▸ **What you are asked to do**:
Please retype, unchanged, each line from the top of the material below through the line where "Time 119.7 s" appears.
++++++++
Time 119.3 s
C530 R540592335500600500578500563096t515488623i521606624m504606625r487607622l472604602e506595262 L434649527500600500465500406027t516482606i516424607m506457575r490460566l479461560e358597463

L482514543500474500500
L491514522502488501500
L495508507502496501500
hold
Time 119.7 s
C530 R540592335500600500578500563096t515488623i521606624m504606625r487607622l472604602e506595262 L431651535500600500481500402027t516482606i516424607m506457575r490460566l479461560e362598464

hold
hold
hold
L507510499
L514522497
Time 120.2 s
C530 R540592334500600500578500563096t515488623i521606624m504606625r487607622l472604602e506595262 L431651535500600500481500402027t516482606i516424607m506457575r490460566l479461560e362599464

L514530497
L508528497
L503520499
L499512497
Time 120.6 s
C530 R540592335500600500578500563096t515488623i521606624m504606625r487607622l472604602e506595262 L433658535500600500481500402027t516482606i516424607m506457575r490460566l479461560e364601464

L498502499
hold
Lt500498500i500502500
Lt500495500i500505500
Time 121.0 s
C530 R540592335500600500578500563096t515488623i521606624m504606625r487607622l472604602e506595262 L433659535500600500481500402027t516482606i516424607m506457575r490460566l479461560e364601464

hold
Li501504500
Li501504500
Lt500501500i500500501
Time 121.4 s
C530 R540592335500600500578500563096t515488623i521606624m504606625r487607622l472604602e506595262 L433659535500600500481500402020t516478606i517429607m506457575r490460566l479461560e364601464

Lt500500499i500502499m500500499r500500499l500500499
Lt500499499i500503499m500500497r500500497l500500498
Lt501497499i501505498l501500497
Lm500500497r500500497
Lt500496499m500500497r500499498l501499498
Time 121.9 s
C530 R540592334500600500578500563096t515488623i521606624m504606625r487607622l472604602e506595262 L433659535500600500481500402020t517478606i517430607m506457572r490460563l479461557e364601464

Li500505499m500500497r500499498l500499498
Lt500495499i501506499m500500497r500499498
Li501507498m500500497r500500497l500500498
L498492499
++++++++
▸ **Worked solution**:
Time 119.3 s
C530 R540592335500600500578500563096t515488623i521606624m504606625r487607622l472604602e506595262 L434649527500600500465500406027t516482606i516424607m506457575r490460566l479461560e358597463

L482514543500474500500
L491514522502488501500
L495508507502496501500
hold
Time 119.7 s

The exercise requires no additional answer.